Но и до начала „Нового пути“ мы уже были так дружны, что летом 1902 года, когда он уезжал в свое Шахматово (подмосковное именьице, где он потом жил подолгу и любовно устраивал дом, сам работая), мы все время переписывались. Поздней же осенью он приехал к нам на несколько дней в Лугу.

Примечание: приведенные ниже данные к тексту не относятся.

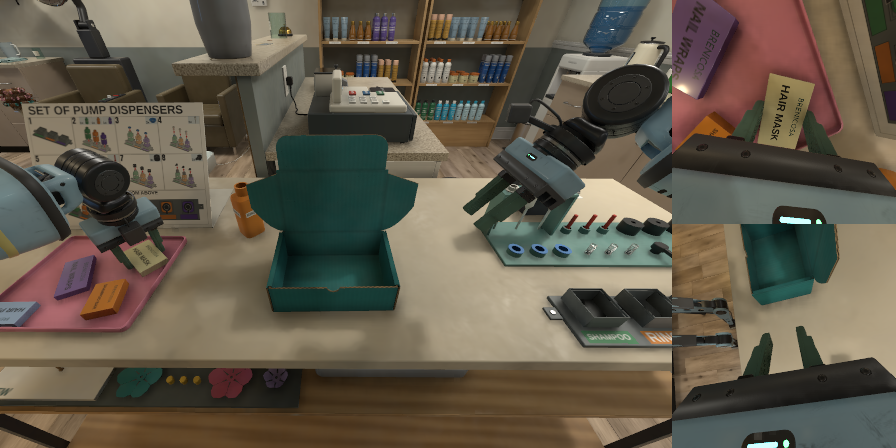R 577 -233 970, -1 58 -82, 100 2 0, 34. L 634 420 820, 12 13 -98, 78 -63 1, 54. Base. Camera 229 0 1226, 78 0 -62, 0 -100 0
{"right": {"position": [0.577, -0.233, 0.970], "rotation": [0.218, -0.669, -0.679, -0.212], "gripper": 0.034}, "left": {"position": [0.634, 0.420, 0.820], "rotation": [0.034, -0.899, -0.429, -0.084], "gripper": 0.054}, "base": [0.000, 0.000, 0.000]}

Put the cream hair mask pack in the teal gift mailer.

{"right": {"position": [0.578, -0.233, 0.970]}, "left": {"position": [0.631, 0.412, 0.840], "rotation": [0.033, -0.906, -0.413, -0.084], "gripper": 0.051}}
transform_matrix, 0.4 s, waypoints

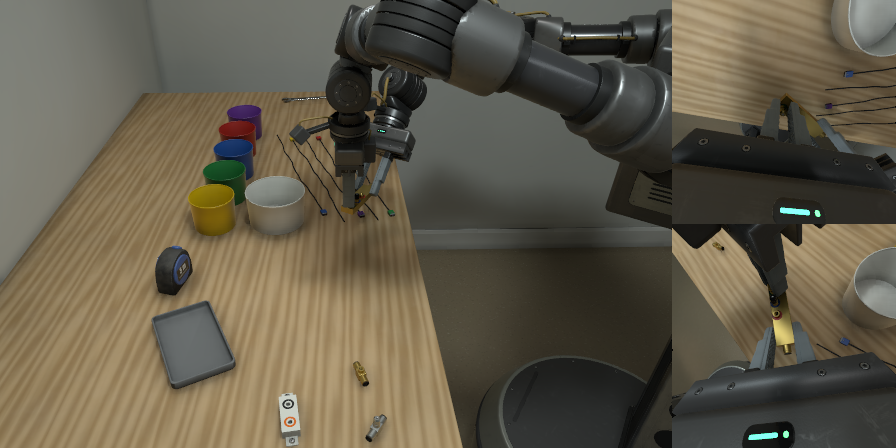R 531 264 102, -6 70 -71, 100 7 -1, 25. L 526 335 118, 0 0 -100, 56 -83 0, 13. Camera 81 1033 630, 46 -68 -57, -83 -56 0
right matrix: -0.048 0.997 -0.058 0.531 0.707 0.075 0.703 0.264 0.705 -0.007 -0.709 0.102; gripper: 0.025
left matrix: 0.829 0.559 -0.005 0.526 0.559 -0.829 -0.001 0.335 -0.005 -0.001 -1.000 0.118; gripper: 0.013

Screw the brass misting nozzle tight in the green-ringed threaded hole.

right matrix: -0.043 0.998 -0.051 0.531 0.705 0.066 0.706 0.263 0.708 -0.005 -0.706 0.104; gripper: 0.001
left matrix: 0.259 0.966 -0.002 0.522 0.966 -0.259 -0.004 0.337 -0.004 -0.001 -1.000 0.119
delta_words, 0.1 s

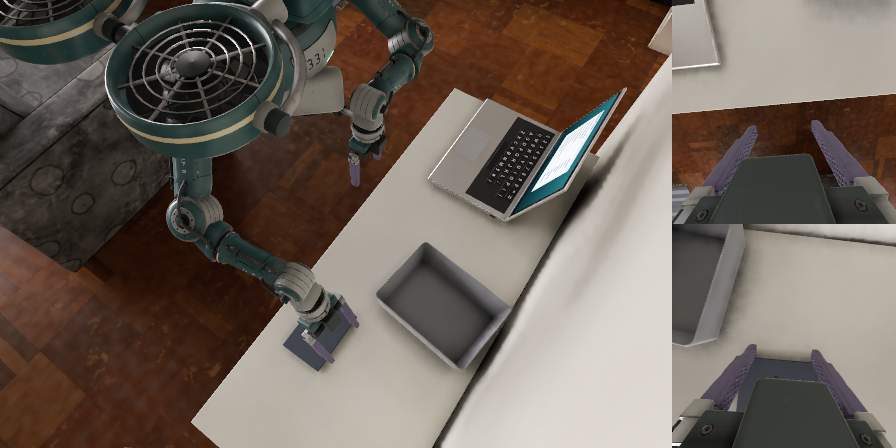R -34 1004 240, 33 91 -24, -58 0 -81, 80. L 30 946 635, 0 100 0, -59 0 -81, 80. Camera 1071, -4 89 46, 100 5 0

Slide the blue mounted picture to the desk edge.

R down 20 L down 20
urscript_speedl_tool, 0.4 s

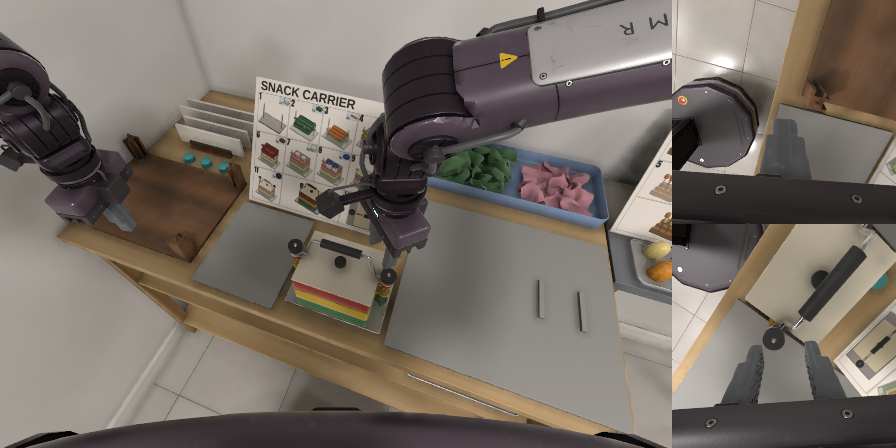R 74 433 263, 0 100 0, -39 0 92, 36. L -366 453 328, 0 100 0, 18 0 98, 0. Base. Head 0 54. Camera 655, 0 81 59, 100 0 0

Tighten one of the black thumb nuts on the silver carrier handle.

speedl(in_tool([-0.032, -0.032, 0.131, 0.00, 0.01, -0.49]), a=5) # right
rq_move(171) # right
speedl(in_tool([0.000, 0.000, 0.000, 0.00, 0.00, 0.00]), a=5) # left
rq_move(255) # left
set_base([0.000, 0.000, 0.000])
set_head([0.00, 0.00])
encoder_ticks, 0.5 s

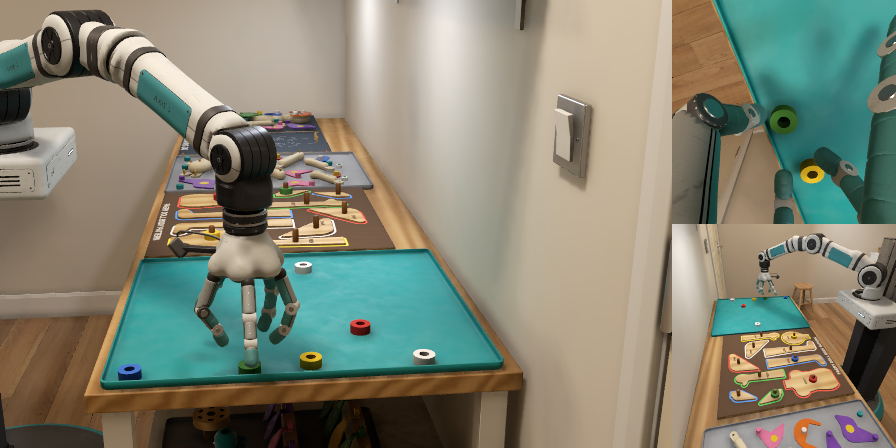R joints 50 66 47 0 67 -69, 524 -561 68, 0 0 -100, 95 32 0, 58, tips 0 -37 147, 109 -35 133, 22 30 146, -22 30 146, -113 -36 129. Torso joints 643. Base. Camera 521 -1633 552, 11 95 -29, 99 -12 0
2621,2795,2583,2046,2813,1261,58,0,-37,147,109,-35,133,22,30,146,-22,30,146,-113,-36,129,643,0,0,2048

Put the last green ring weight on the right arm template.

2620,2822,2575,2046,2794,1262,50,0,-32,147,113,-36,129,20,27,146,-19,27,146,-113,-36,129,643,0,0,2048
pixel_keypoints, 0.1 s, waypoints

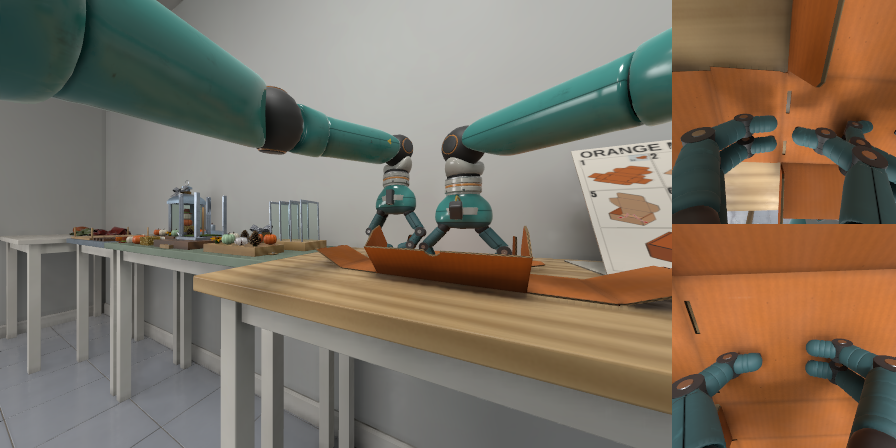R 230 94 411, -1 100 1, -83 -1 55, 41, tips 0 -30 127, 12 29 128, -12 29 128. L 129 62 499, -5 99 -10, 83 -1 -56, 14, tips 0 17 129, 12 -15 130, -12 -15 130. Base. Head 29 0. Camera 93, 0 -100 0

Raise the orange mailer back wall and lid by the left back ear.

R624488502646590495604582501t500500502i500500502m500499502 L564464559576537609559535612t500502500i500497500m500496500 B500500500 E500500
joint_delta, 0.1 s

Дача у нас была пустынная, дни стояли, после дождливого лета, ярко-хрустальные, очень холодные. <...>
Никакие мои разговоры с Блоком невозможно передать. Надо знать Блока, чтобы это стало понятно. Он, во-первых, всегда, будучи с вами, еще был где-то — я думаю, что лишь очень невнимательные люди могли этого не замечать. А во-вторых, каждое из его медленных, скупых слов казалось таким тяжелым, так оно было чем-то перегружено, что слово легкое или даже много легких слов не годились в ответ.
Можно было, конечно, говорить „мимо“ друг друга, в двух разных линиях; многие, при мне, так и говорили с Блоком, — даже о „возвышенных“ вещах; но у меня, при самом простом разговоре, невольно являлся особый язык: _м_е_ж_д_у_ словами и _о_к_о_л_о_ них лежало гораздо больше, чем в самом слове и его прямом значении. Главное, важное никогда не говорилось. Считалось, что оно — „несказанно“».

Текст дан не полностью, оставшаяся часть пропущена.